Institute for Theoretical Physics, KULeuven, Celestijnenlaan 200D, B-3001 Leuven, Belgium.
BMC Bioinformatics. 2011 Dec 2;12:464. doi: 10.1186/1471-2105-12-464.
Several preprocessing methods are available for the analysis of Affymetrix Genechips arrays. The most popular algorithms analyze the measured fluorescence intensities with statistical methods. Here we focus on a novel algorithm, AffyILM, available from Bioconductor, which relies on inputs from hybridization thermodynamics and uses an extended Langmuir isotherm model to compute transcript concentrations. These concentrations are then employed in the statistical analysis. We compared the performance of AffyILM and other traditional methods both in the old and in the newest generation of GeneChips.
Tissue mixture and Latin Square datasets (provided by Affymetrix) were used to assess the performances of the differential expression analysis depending on the preprocessing strategy. A correlation analysis conducted on the tissue mixture data reveals that the median-polish algorithm allows to best summarize AffyILM concentrations computed at the probe-level. Those correlation results are equivalent to the best correlations observed using popular preprocessing methods relying on intensity values. The performances of each tested preprocessing algorithm were quantified using the Latin Square HG-U133A dataset, thanks to the comparison of differential analysis results with the list of spiked genes. The figures of merit generated illustrates that the performances associated to AffyILM(medianpolish), inferred from the present statistical analysis, are comparable to the best performing strategies previously reported.

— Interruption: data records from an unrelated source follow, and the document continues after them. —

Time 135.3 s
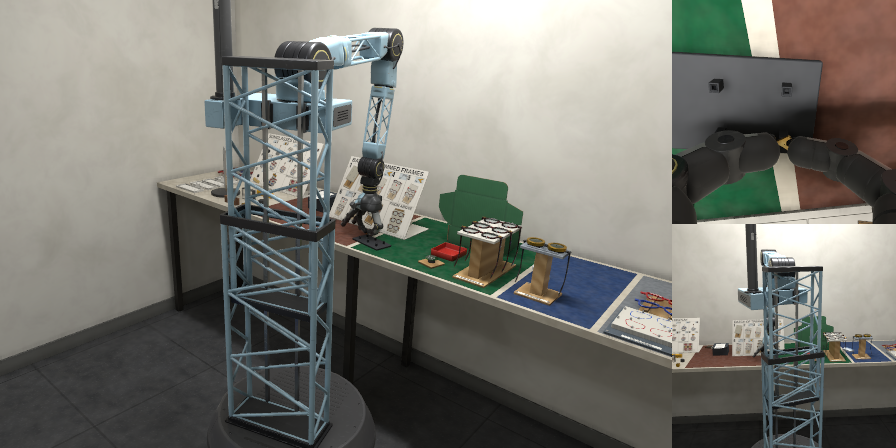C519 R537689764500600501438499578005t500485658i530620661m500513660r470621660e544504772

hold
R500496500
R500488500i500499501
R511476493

Converting probe intensities to estimates of target concentrations prior to the statistical analysis, AffyILM(medianpolish) is one of the best performing strategy currently available. Using hybridization theory, probe-level estimates of target concentrations should be identically distributed. In the future, a probe-level multivariate analysis of the concentrations should be compared to the univariate analysis of probe-set summarized expression data.
有几种预处理方法可用于分析 Affymetrix Genechips 阵列。最流行的算法是用统计方法分析测量的荧光强度。在这里,我们关注一种新的算法,即 Bioconductor 提供的 AffyILM,它依赖于杂交热力学的输入,并使用扩展的朗缪尔等温模型来计算转录物浓度。然后,这些浓度被用于统计分析。我们比较了 AffyILM 和其他传统方法在旧一代和最新一代 GeneChips 中的性能。
使用组织混合物和拉丁方数据集(由 Affymetrix 提供)来评估根据预处理策略的差异表达分析的性能。对组织混合物数据进行的相关分析表明,中值-抛光算法允许最好地总结在探针水平计算的 AffyILM 浓度。这些相关结果与使用基于强度值的流行预处理方法观察到的最佳相关结果相当。使用拉丁方 HG-U133A 数据集,通过比较差异分析结果与添加基因列表,对每种测试的预处理算法的性能进行了量化。生成的质量度量值表明,从本统计分析推断的 AffyILM(中值-抛光)的性能与之前报道的最佳性能策略相当。
在进行统计分析之前,将探针强度转换为目标浓度的估计值,AffyILM(中值-抛光)是目前可用的性能最佳的策略之一。使用杂交理论,目标浓度的探针级估计值应该是相同分布的。在未来,应该对浓度的探针级多元分析与探针集汇总表达数据的单变量分析进行比较。